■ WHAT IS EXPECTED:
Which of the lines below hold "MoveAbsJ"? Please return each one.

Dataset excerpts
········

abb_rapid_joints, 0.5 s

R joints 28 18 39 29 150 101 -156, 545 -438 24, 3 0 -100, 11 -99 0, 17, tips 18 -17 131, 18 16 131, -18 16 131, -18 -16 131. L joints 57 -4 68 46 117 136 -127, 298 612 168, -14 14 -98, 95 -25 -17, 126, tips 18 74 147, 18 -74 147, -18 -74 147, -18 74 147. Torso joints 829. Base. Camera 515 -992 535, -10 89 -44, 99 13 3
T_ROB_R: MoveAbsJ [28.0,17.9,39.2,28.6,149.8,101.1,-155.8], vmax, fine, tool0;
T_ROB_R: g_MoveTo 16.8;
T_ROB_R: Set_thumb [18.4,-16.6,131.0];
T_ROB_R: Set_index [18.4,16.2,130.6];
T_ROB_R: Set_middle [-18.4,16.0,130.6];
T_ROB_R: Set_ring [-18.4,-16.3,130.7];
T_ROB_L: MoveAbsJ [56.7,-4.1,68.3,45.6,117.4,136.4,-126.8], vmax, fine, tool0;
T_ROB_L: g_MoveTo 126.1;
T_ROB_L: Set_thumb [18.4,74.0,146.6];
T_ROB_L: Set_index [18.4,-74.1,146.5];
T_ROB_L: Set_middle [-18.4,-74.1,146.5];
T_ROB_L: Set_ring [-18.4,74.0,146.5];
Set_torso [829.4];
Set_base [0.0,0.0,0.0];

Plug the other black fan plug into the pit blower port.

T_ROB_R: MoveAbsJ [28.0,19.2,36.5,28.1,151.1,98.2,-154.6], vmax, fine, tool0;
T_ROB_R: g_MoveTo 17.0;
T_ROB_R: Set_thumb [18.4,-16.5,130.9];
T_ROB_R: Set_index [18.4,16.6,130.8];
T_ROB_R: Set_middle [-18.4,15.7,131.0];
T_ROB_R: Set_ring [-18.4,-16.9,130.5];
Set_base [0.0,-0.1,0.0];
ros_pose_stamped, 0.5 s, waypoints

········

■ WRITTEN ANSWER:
T_ROB_R: MoveAbsJ [28.0,17.9,39.2,28.6,149.8,101.1,-155.8], vmax, fine, tool0;
T_ROB_L: MoveAbsJ [56.7,-4.1,68.3,45.6,117.4,136.4,-126.8], vmax, fine, tool0;
T_ROB_R: MoveAbsJ [28.0,19.2,36.5,28.1,151.1,98.2,-154.6], vmax, fine, tool0;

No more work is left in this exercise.